Australia rarely gets the attention most countries get, partly because the land is so remote. The wildfires there are so extreme that they can’t be ignored, and yet probably aren’t getting the attention they’d get if they happened on one of the larger continents. About 10,000,000 acres have burned. That’s 5 times the acreage burned in California a couple of years ago, when many media outlets concentrated on celebrities’ homes that were in danger. The cause of Australia’s fires are being debated. Regardless of the initial cause, the fires are causing fires, and the fires are causing weather changes that cause yet more fires. It is hard to ignore the impact of Australia’s record heat that has persisted. The record average maximum summer temperature was 107F. That means some areas were even hotter. Climate change is more than the air getting a bit hotter. Cascading effects and various feedback mechanisms are unexpected consequences that amplify the impact. If it can happen there, where else can it happen? What other consequences and mechanisms aren’t we aware of?

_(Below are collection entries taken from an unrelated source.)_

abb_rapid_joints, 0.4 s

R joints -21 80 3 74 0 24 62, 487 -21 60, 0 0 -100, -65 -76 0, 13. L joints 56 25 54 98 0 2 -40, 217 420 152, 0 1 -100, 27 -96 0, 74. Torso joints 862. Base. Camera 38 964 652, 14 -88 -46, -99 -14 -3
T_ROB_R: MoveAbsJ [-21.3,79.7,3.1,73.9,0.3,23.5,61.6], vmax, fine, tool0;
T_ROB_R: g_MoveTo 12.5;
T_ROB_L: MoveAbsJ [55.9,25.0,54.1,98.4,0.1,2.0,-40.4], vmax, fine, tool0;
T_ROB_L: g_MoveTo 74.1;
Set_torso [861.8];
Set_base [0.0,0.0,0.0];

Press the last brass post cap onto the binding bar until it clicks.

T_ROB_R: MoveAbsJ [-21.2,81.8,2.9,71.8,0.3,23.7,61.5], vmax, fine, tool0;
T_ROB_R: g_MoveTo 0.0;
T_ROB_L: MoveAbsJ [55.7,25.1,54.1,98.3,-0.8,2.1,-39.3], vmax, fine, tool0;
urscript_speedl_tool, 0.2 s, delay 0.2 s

Here in New Zealand we’ve been seeing and smelling the smoke from the Australian fires for days, with ash falling across the east-facing glaciers of the Southern Alps. It’s a human disaster of unprecedented scale for Australia; and we can but hope that things settle for them soon.

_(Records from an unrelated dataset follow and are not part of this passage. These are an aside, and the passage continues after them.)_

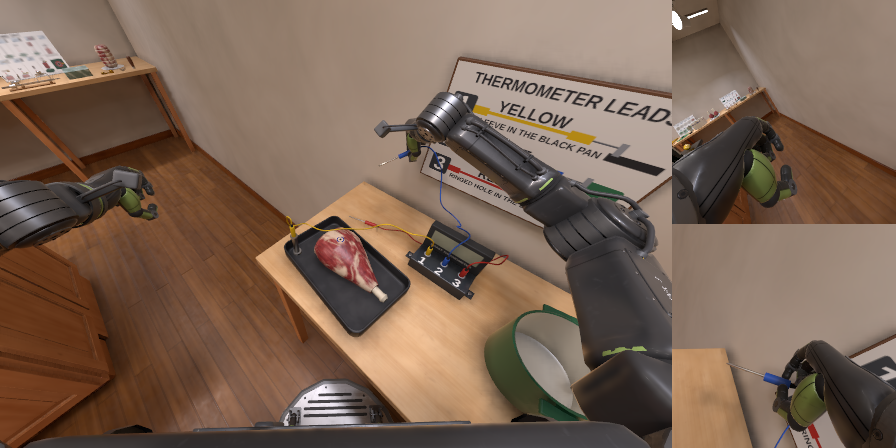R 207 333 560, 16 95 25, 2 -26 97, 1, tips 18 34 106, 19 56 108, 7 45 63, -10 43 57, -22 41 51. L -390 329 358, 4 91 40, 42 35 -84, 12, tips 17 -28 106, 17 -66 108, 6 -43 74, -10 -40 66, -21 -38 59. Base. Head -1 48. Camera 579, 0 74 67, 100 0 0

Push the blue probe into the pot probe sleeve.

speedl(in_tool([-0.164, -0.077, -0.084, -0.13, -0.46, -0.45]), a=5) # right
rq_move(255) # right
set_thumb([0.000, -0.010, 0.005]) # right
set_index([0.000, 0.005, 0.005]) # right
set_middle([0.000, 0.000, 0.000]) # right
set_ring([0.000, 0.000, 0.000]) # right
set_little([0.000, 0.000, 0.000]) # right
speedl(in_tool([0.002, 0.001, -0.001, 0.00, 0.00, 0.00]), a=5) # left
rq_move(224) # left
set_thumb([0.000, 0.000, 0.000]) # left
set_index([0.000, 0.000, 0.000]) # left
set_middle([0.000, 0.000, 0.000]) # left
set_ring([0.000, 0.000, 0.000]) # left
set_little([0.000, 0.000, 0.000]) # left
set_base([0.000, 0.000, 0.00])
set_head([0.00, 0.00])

Sorry to hear about it, and the effect on New Zealand. I enjoyed my time there. In terms of giving others some way to appreciate the effect I wonder if it is similar to what people downwind of volcanoes experience. I’ve seen both, smoke (from smaller yet large forest fires in along the west coast of North America), and ash (as I’m within sight of three volcanoes in Washington State and have camped on their ash.) Nature’s reach is longer than most realize.